İndirim kapsamında kabul edilen faaliyetlerden elde edilen hasılattan bu faaliyetler nedeniyle yüklenilen gider ve maliyet unsurlarının düşülmesi sonucu bulunacak kazancın %80’i,beyannamede gösterilmek suretiyle indirim konusu yapılabilecektir. Diğer indirim ve istisnalar ile geçmiş yıl zararlar nedeniyle indirim konusu yapılamayan tutar izleyen dönemlere devredilemeyecektir. Faaliyet sonucunun zararlı olması halinde ise indirim söz konusu olmayacaktır.

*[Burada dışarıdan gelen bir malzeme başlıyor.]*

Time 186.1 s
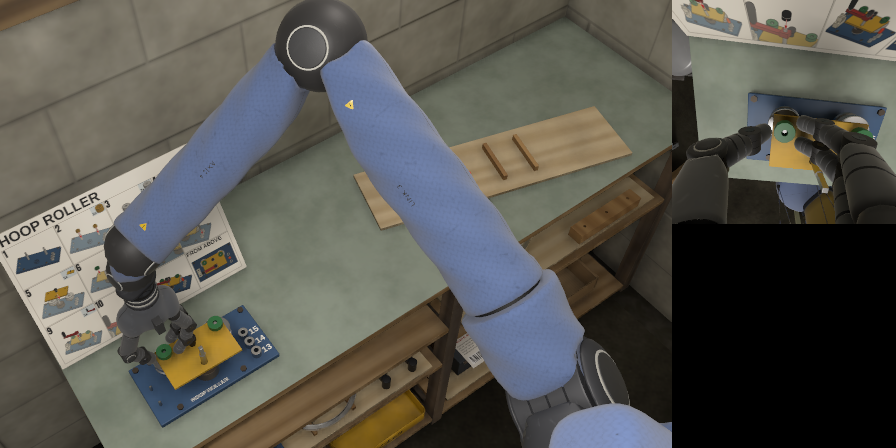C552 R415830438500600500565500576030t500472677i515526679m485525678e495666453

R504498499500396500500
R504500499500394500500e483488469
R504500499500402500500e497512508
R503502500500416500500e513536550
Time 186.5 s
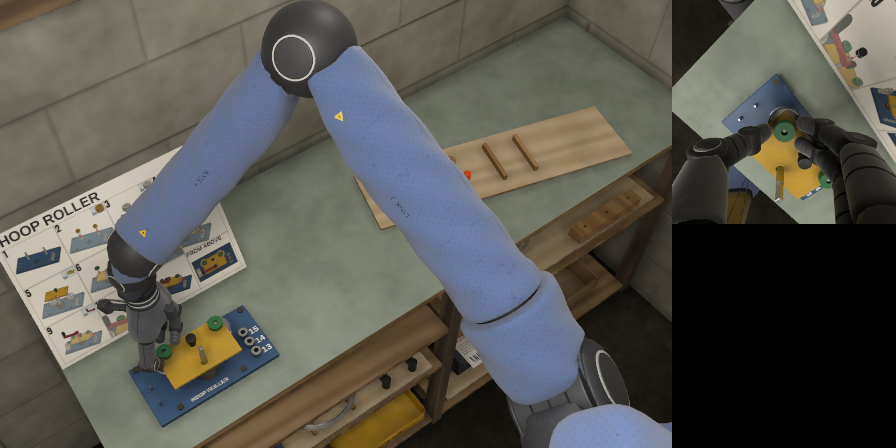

- İndirim kapsamında kabul edilen faaliyetlerden elde edilen kazancın, gelir vergisi matrahımın tespiti açısından, hasılat, maliyet ve gider unsurlarının; ayrı ayrı izlenmesi, diğer faaliyetlerle ilişkilendirilmemesi ve kayıtların da bu ayrımı sağlayacak şekilde tutulması gerekmektedir.

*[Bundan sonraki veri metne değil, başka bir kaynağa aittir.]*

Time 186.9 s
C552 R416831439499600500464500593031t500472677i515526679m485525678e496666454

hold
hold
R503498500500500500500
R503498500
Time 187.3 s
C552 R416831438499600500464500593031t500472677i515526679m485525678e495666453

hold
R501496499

- İndirim kapsamında kabul edilen faaliyetler ile bu kapsama girmeyen islerin birlikte yapılması halinde, indirim uygulanacak kazanca ilişkin hasılat, gider ve maliyet unsurlarının ayrı olarak tespit edilmesi esastır.

- Gider ve maliyet unsurlarının ayrı hesaplarda izlenmek suretiyle tespitinin mümkün
olmadığı hallerde ise müşterek genel giderler, bu faaliyetler ile ilgili olarak cari yılda oluşan hasılatın toplam hasılata oranı esas alınarak dağıtılacaktır.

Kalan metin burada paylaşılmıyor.